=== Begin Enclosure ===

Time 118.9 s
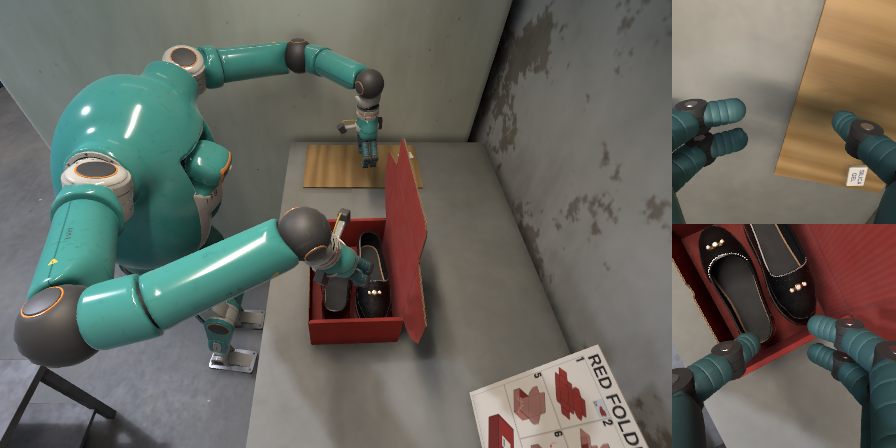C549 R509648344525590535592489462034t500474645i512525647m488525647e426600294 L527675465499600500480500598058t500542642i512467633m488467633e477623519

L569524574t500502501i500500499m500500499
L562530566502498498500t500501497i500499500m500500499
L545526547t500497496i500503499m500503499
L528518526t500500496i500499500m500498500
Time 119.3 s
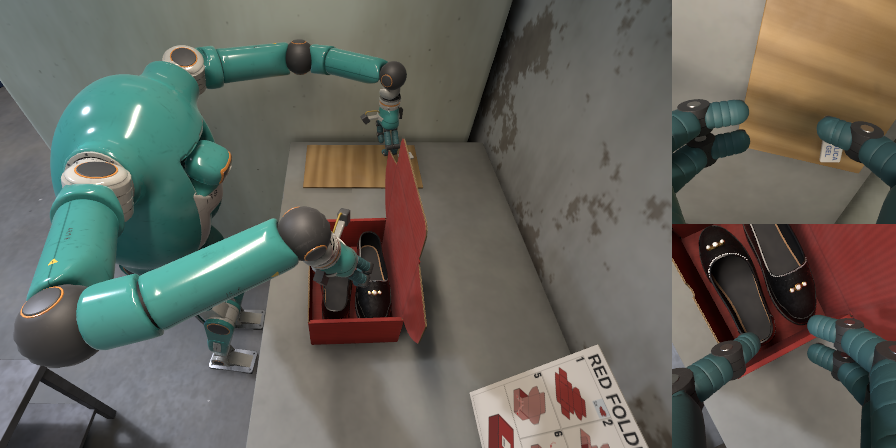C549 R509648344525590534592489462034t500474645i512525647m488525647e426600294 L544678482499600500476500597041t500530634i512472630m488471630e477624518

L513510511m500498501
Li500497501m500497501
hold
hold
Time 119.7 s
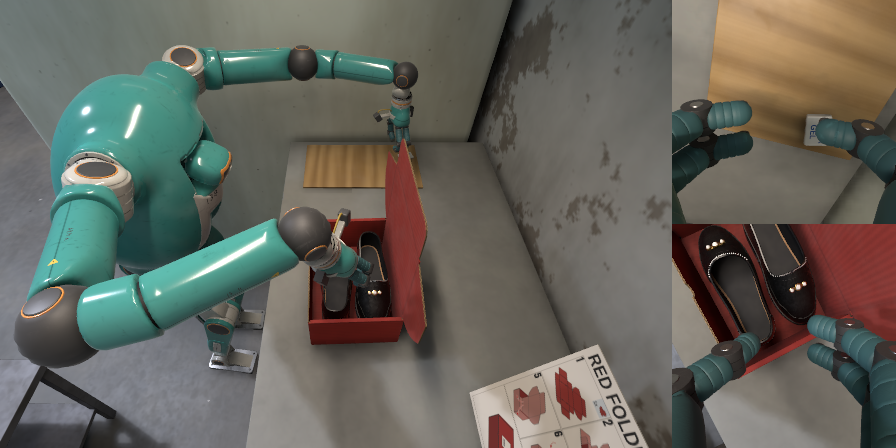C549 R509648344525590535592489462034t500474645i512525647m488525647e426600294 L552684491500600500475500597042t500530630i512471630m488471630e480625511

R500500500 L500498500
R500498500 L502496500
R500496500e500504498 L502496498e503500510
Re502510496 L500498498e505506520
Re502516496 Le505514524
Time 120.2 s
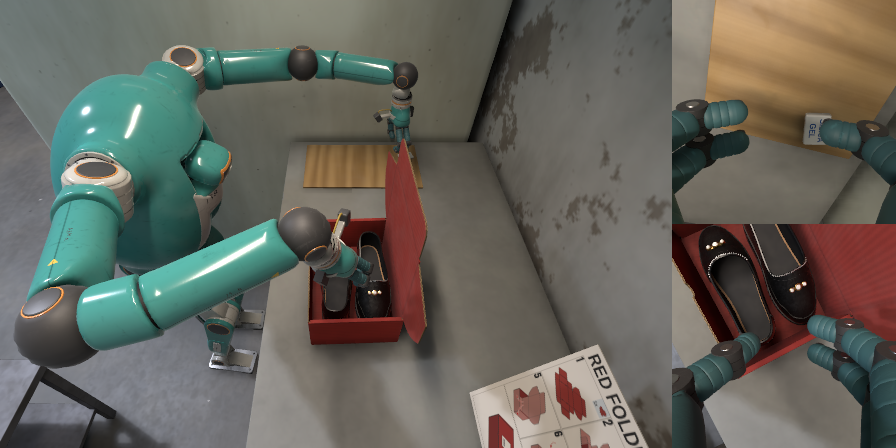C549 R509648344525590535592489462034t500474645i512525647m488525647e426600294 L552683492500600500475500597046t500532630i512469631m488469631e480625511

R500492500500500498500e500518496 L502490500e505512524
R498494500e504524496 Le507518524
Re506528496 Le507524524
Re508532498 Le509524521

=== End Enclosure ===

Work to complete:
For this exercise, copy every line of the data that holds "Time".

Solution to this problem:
Time 118.9 s
Time 119.3 s
Time 119.7 s
Time 120.2 s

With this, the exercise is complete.